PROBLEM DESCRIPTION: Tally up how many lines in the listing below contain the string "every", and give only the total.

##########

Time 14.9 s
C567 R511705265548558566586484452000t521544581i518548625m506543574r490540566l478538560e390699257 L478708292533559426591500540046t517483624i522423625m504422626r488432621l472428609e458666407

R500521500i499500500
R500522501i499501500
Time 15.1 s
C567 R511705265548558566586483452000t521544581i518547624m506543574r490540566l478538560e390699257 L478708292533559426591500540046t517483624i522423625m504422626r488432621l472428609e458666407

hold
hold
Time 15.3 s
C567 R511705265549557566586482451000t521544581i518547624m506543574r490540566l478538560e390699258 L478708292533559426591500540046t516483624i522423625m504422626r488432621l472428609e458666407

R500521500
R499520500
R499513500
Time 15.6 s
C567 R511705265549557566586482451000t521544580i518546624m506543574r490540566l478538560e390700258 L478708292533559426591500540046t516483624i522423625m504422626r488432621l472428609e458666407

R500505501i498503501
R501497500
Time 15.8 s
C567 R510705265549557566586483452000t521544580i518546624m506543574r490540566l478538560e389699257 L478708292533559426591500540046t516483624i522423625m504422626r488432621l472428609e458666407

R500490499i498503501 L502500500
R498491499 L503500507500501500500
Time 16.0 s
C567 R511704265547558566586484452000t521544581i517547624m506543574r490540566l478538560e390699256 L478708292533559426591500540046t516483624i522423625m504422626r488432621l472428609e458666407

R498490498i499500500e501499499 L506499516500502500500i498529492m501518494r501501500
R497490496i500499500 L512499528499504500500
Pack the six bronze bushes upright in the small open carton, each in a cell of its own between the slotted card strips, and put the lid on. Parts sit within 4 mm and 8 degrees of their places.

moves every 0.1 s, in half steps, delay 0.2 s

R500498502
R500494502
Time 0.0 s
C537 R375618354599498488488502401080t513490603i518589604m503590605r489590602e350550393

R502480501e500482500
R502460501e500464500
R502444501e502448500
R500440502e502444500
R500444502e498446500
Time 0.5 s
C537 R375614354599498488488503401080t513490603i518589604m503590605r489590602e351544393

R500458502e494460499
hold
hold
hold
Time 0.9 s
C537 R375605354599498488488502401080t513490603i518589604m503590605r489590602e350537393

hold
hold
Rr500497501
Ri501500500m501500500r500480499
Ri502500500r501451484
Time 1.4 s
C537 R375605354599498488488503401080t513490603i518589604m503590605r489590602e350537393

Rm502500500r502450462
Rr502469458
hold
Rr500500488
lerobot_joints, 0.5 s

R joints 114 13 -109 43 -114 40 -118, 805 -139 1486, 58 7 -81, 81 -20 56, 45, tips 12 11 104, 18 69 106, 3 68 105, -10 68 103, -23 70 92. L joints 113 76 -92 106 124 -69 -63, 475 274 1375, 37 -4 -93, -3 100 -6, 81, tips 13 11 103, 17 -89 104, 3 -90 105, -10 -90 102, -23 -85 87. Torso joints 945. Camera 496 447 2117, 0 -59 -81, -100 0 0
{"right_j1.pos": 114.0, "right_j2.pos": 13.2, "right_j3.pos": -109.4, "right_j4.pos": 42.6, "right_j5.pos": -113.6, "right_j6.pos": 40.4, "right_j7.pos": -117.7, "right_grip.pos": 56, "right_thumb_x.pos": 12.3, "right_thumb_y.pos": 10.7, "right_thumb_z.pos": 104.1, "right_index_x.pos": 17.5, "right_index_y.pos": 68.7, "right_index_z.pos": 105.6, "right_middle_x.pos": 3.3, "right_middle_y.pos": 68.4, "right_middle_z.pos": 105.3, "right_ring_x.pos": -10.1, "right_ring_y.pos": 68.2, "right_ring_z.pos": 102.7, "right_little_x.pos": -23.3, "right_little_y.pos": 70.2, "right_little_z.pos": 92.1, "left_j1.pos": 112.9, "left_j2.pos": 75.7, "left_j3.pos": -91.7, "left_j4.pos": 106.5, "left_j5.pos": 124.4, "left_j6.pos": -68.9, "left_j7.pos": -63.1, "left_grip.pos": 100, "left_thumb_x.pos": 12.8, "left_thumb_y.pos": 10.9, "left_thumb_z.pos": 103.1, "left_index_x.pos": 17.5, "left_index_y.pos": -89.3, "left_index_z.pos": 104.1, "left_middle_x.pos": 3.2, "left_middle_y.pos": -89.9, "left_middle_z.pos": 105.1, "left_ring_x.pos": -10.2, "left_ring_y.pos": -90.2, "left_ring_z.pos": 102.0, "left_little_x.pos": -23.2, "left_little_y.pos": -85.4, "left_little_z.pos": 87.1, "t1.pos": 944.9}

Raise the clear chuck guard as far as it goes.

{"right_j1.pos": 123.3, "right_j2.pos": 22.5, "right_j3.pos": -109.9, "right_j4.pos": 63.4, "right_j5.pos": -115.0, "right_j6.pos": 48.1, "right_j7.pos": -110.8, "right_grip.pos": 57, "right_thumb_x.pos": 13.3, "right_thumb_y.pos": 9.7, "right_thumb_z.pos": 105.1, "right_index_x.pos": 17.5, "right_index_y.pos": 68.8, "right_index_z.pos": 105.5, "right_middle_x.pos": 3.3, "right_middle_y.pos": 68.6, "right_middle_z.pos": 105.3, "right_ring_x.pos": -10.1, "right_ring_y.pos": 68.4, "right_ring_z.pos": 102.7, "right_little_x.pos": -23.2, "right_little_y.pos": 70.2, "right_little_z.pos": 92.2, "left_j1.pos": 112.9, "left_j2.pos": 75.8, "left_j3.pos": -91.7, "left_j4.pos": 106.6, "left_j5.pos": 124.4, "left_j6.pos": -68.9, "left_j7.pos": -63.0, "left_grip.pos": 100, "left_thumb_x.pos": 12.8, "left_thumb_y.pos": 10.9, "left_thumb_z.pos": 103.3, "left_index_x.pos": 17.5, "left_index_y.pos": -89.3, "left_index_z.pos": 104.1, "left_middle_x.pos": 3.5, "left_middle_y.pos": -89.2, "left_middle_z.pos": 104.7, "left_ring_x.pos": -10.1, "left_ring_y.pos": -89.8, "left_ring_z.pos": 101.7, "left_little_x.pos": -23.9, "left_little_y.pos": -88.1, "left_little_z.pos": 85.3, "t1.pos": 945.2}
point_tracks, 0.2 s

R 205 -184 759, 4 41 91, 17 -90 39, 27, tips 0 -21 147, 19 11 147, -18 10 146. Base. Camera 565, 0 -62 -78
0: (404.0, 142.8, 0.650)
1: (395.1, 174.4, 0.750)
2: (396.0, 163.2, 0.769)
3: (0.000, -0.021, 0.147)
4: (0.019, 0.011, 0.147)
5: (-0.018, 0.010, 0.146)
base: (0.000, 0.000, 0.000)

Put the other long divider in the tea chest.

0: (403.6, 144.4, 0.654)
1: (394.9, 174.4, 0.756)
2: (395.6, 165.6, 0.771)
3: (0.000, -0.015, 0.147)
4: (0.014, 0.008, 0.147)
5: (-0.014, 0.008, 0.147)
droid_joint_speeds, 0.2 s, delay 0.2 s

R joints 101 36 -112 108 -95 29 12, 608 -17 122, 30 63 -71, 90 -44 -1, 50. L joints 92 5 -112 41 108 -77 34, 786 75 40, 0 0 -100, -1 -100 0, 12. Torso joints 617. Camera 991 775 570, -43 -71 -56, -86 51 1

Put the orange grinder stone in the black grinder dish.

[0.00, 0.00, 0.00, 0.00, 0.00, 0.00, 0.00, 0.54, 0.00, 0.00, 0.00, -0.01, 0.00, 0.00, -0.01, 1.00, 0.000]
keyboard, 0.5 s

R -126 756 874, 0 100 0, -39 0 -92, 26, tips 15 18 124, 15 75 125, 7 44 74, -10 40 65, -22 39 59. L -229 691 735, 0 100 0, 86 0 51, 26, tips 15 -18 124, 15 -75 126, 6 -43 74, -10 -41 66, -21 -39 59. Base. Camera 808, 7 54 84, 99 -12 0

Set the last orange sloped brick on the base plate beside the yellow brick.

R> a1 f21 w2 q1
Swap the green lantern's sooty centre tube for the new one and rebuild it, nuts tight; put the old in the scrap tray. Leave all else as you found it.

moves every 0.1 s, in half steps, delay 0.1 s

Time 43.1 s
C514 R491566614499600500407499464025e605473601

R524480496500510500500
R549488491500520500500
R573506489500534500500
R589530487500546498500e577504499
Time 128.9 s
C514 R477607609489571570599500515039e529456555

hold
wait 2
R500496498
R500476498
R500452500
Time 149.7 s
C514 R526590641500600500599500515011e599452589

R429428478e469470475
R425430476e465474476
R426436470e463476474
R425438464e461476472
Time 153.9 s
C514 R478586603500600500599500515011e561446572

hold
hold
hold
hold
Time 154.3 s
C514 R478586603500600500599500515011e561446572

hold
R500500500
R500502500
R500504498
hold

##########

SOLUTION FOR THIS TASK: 2